Real projective n-space

Real projective n space, \mathbb{R} P^n is defined to be the space of all lines through the origin in \mathbb{R}^{n+1}. Each such kind is determined by a non-zero vector in \mathbb{R}^{n+1}, unique up to scalar multiplication, and \mathbb{R} P^n is topologized as the quotient space of \mathbb{R}^{n+1}-\{0\} under the equivalence relation v \sim \lambda v for scalars \lambda \neq 0. We can restrict to vectors of length 1, so \mathbb{R}P^n is also the quotient spaces \mathbf{S}^n / (v \sim -v), the sphere with antipodal points identified. This is equivalent to saying that \mathbb{R}P^n is the quotient space of a hemisphere \mathbf{D^n} with antipodal points of \partial D^n identified. Since \partial D^n with antipodal points identified is just \mathbb{R}P^{n-1}, we see that \mathbb{R}P^n is obtained from \mathbb{R}P^{n-1} by attaching an n-cell, with the quotient projection S^{n-1} \to \mathbb{R}P^{n-1} as the attaching map. It follows by induction on n that \mathbb{R}P^n has a cell complex structure e^0 \cup e^1 \cup ... \cup e^n with one cell e^i in each dimension i \leq n. Since \mathbb{R}P^n is obtained from \mathbb{R}P^{n-1} by attaching an n-cell, the infinite union \mathbb{R}P^{\infty}={\bigcup}_n \mathbb{R}P^n becomes a Cell Complex with one cell in each dimension. We can view \mathbb{R}P^{\infty} as the space of lines through the origin in \mathbb{R}^{\infty}={\bigcup}_n \mathbb{R}^n.

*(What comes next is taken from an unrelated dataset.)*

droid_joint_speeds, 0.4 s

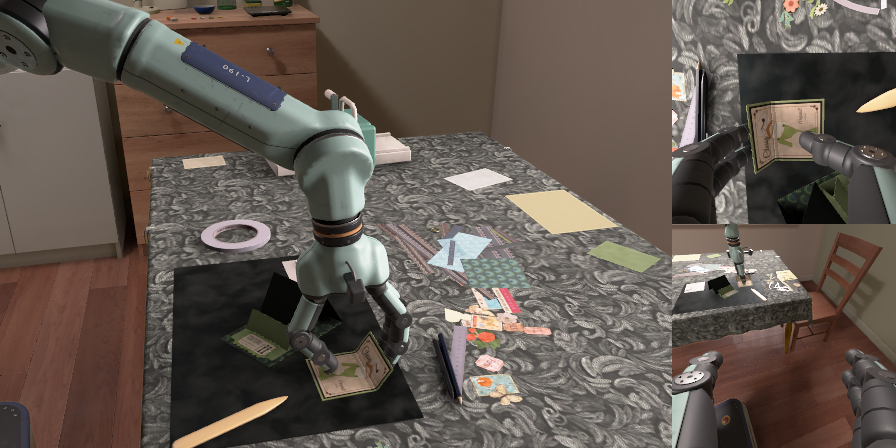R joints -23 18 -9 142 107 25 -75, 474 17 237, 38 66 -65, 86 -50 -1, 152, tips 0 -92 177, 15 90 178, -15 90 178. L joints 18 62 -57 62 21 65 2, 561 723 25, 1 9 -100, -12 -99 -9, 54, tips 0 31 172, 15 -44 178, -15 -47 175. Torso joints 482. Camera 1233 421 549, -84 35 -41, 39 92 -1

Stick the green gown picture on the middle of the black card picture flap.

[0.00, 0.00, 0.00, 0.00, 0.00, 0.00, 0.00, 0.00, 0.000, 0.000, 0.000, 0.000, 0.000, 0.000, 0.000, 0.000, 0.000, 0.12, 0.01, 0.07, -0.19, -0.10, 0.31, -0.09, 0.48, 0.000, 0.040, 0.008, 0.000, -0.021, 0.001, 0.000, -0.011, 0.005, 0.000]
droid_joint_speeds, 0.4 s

Complex Projective n-space

Complex projective n-space \mathbb{C}P^n is space of complex lines through the origin in \mathbb{C}P^{n+1}, that is, 1-dimensional vector subspaces of \mathbb{C}^{n+1}. As in the case of Real projective n-space, each line is determined by a non-zero vector in\mathbb{C}^{n+1}, unique up to scalar multiplication, and \mathbb{C}P^n is topologized as the quotient space of \mathbb{C}^{n+1}-0 under the equivalence relation v \sim \lambda v for \lambda = 0.

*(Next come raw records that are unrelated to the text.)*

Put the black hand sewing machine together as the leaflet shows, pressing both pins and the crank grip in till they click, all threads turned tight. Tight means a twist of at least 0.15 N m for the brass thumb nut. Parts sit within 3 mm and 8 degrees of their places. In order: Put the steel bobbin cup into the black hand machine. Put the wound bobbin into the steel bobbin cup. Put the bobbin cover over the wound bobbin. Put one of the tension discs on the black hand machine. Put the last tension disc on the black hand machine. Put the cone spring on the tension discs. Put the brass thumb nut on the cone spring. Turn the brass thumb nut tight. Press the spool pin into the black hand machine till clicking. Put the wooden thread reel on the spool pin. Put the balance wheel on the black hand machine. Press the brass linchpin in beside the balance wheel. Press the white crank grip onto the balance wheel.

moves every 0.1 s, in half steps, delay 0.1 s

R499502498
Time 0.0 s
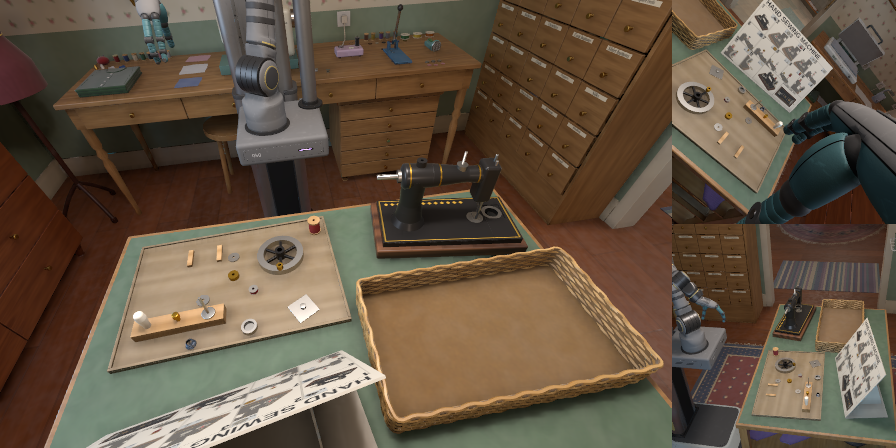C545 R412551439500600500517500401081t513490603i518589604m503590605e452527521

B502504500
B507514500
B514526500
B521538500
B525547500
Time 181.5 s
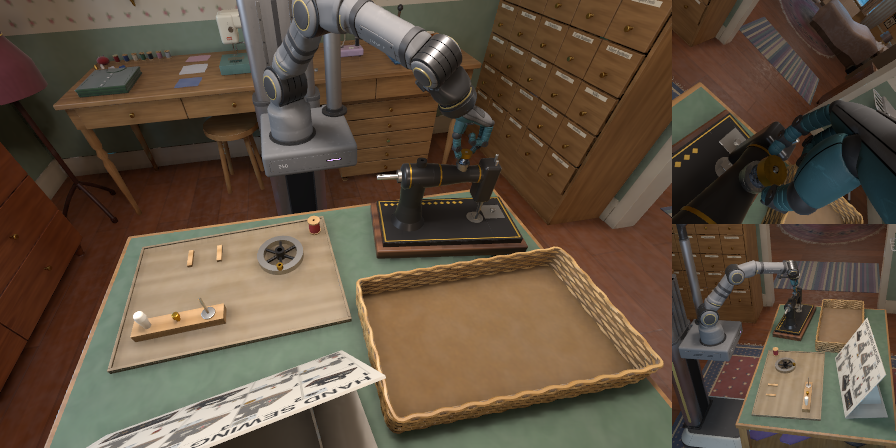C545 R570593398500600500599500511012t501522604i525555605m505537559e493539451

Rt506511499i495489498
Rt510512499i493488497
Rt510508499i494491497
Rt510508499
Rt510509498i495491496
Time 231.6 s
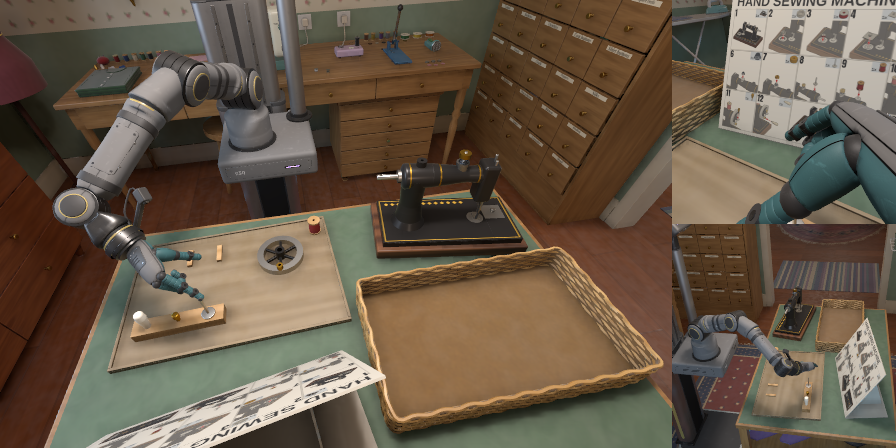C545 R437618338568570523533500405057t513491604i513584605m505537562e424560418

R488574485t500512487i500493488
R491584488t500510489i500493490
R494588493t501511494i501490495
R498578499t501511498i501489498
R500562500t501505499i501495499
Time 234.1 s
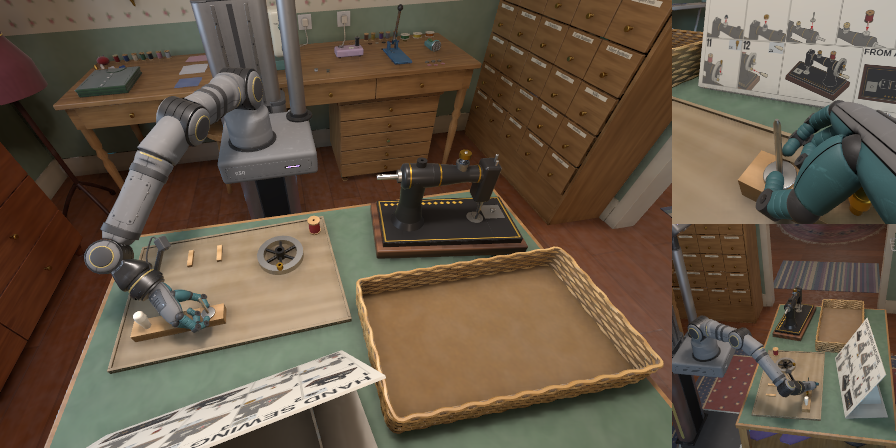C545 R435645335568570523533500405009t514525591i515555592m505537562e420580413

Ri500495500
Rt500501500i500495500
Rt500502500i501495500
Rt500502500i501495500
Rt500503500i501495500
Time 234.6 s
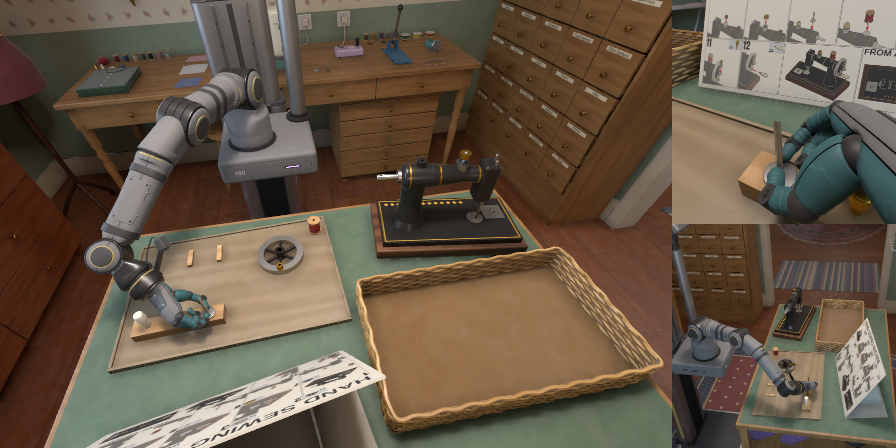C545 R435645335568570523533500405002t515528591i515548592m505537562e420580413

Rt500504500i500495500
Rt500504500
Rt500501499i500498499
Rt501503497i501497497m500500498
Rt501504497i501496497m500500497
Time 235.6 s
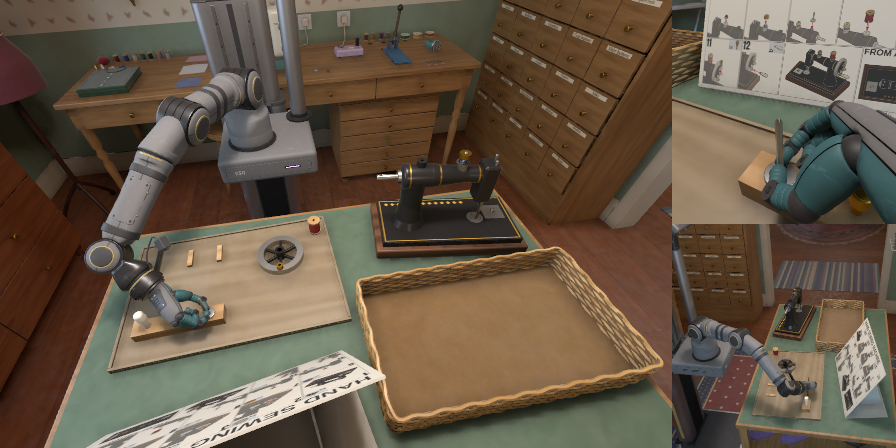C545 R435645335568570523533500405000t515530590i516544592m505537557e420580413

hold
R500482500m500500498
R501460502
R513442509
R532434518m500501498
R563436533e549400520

Equivalently, this is the quotient of the unit Sphere S^{2n+1} \subset \mathbb{C}^{n+1} with v \sim \lambda v for | \lambda |=1.

It is also possible to obtain \mathbb{C}P^n as a quotient space of disk D^{2n} under the identifications v \sim \lambda v for \lambda v \in \partial D^{2n}, in the following way:

The vectors in S^{2n+1} \subset \mathbb{C}^{n+1} with last coordinate real and nonnegative are precisely the vectors of the form (\omega, \sqrt{1-{|\omega|}^2} ) \in \mathbb{C}^n \times \mathbb{C} with |\omega| \leq 1. Such vectors form the of the function \omega \to \sqrt{1-{|\omega|}^2}. This is a disk {D_+}^{2n} bounded by the sphere S^{2n-1} \subset S^{2n+1} consisting of vectors (\omega, 0) \in \mathbb{C}^n \times \mathbb{C} with |\omega|=1. Each vector in S^{2n+1} is equivalent under the identifications v \sim \lambda v to a vector in {D_+}^{2n}, and the latter vector is unique if its last coordinate is non-zero. If the last coordinate is zero, we have just the identifications v \sim \lambda v for v \in S^{2n-1}.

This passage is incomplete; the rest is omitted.